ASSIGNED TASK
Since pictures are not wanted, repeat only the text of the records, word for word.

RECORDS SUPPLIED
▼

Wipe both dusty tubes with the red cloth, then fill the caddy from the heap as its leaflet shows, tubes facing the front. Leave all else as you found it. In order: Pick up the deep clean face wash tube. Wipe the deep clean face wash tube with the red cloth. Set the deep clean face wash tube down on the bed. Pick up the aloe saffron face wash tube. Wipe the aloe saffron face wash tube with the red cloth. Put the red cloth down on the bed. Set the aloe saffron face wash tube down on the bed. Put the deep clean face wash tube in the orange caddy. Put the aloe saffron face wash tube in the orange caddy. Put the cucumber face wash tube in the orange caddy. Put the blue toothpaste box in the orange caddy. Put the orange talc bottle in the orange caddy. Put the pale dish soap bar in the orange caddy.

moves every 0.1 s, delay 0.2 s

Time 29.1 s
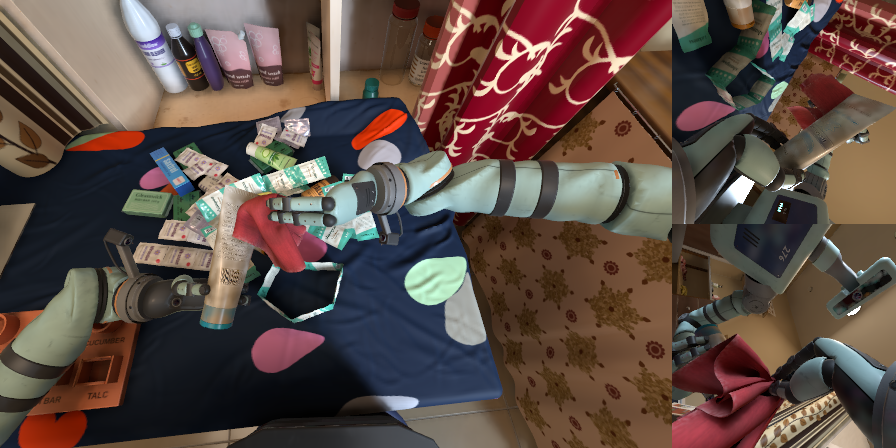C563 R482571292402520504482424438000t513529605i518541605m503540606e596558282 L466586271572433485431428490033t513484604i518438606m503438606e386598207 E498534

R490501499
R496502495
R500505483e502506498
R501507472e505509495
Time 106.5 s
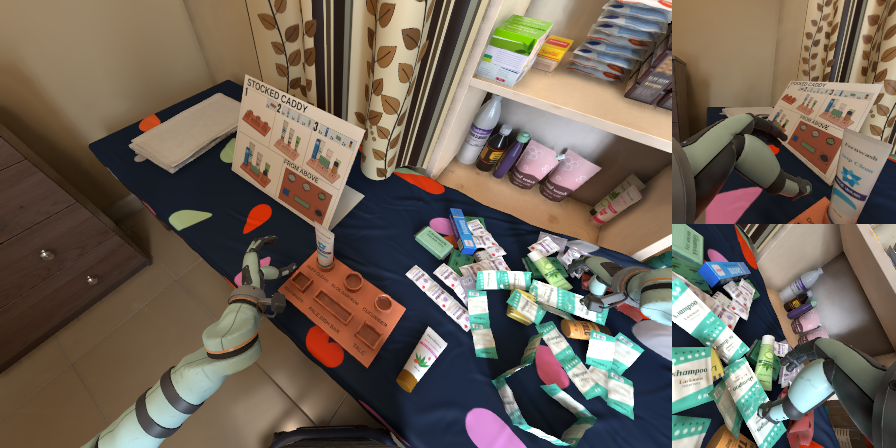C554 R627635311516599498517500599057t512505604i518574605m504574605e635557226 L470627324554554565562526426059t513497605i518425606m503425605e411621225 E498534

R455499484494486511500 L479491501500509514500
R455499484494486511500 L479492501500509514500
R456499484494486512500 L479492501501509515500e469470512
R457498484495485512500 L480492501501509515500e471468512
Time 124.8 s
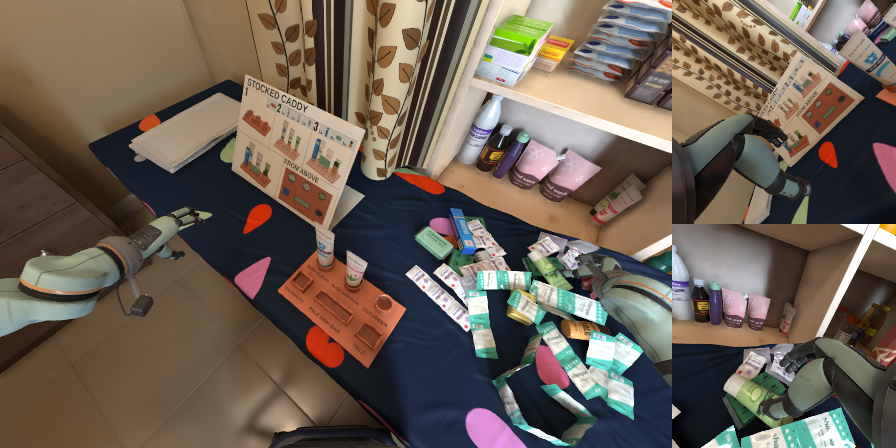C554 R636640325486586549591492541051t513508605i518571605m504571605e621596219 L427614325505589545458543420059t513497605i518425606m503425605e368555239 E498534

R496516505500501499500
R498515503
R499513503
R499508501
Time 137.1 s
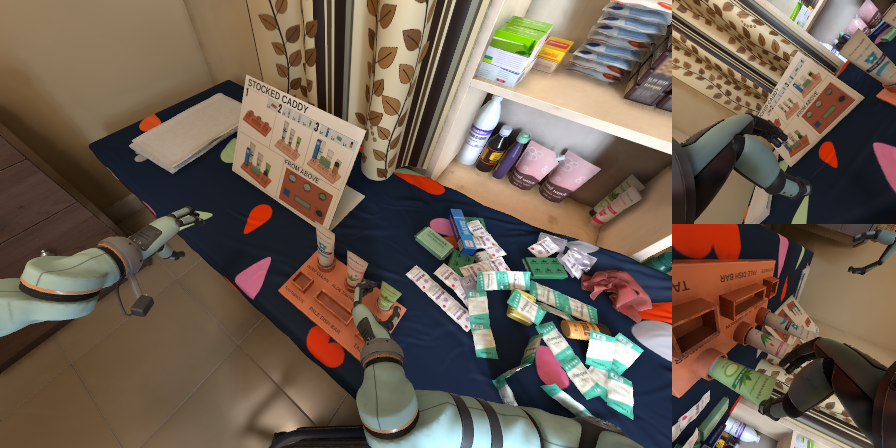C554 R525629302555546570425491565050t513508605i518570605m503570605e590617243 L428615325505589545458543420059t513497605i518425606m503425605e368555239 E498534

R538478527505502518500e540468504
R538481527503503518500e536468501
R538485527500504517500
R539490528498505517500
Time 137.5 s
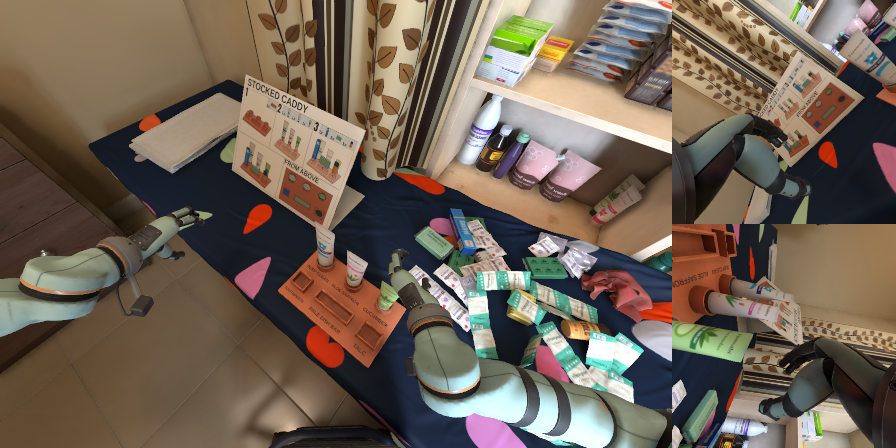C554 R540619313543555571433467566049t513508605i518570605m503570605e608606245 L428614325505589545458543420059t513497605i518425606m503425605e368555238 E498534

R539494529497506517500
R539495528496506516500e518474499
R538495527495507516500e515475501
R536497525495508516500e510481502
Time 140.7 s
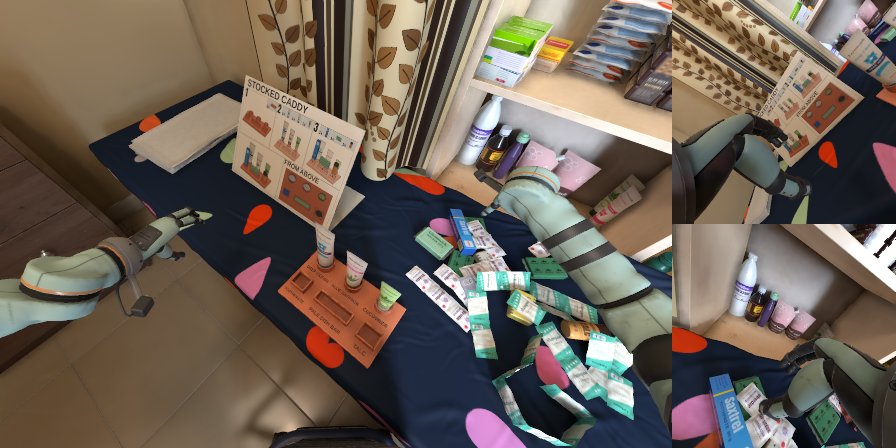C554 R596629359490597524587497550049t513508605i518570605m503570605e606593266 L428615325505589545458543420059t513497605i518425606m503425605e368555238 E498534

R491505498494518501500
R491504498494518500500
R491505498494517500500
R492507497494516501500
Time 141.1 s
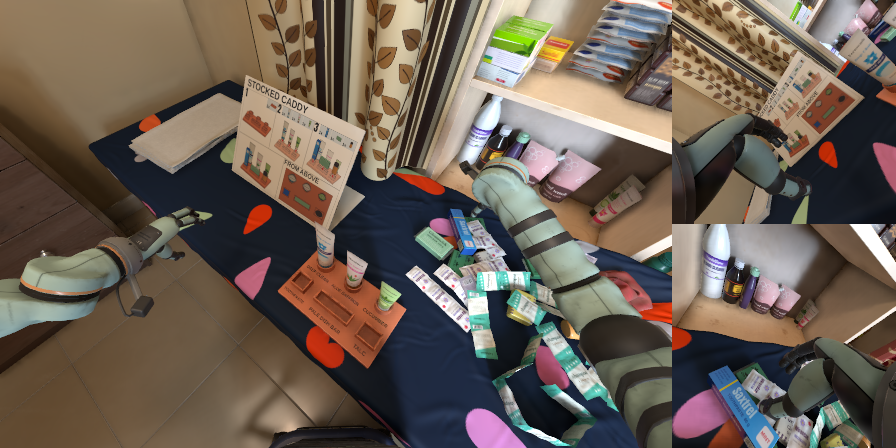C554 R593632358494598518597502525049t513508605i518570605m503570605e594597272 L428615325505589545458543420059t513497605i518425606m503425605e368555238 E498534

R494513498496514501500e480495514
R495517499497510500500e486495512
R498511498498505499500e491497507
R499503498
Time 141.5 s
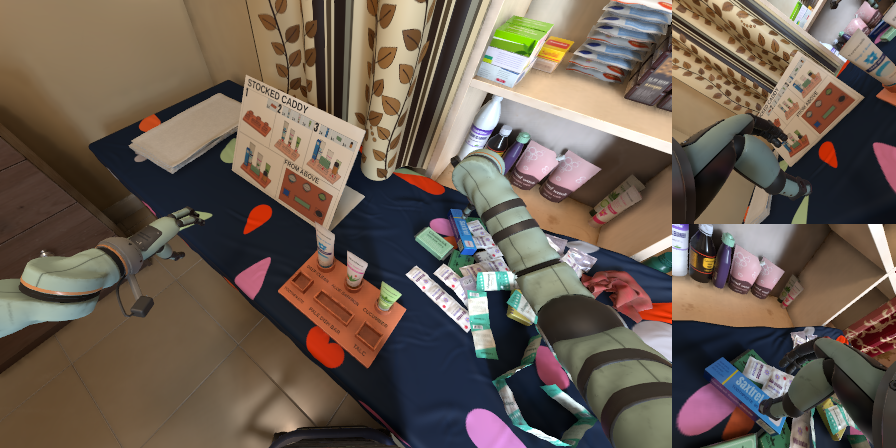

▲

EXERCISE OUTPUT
Wipe both dusty tubes with the red cloth, then fill the caddy from the heap as its leaflet shows, tubes facing the front. Leave all else as you found it. In order: Pick up the deep clean face wash tube. Wipe the deep clean face wash tube with the red cloth. Set the deep clean face wash tube down on the bed. Pick up the aloe saffron face wash tube. Wipe the aloe saffron face wash tube with the red cloth. Put the red cloth down on the bed. Set the aloe saffron face wash tube down on the bed. Put the deep clean face wash tube in the orange caddy. Put the aloe saffron face wash tube in the orange caddy. Put the cucumber face wash tube in the orange caddy. Put the blue toothpaste box in the orange caddy. Put the orange talc bottle in the orange caddy. Put the pale dish soap bar in the orange caddy.

moves every 0.1 s, delay 0.2 s

Time 29.1 s
C563 R482571292402520504482424438000t513529605i518541605m503540606e596558282 L466586271572433485431428490033t513484604i518438606m503438606e386598207 E498534

R490501499
R496502495
R500505483e502506498
R501507472e505509495
Time 106.5 s
C554 R627635311516599498517500599057t512505604i518574605m504574605e635557226 L470627324554554565562526426059t513497605i518425606m503425605e411621225 E498534

R455499484494486511500 L479491501500509514500
R455499484494486511500 L479492501500509514500
R456499484494486512500 L479492501501509515500e469470512
R457498484495485512500 L480492501501509515500e471468512
Time 124.8 s
C554 R636640325486586549591492541051t513508605i518571605m504571605e621596219 L427614325505589545458543420059t513497605i518425606m503425605e368555239 E498534

R496516505500501499500
R498515503
R499513503
R499508501
Time 137.1 s
C554 R525629302555546570425491565050t513508605i518570605m503570605e590617243 L428615325505589545458543420059t513497605i518425606m503425605e368555239 E498534

R538478527505502518500e540468504
R538481527503503518500e536468501
R538485527500504517500
R539490528498505517500
Time 137.5 s
C554 R540619313543555571433467566049t513508605i518570605m503570605e608606245 L428614325505589545458543420059t513497605i518425606m503425605e368555238 E498534

R539494529497506517500
R539495528496506516500e518474499
R538495527495507516500e515475501
R536497525495508516500e510481502
Time 140.7 s
C554 R596629359490597524587497550049t513508605i518570605m503570605e606593266 L428615325505589545458543420059t513497605i518425606m503425605e368555238 E498534

R491505498494518501500
R491504498494518500500
R491505498494517500500
R492507497494516501500
Time 141.1 s
C554 R593632358494598518597502525049t513508605i518570605m503570605e594597272 L428615325505589545458543420059t513497605i518425606m503425605e368555238 E498534

R494513498496514501500e480495514
R495517499497510500500e486495512
R498511498498505499500e491497507
R499503498
Time 141.5 s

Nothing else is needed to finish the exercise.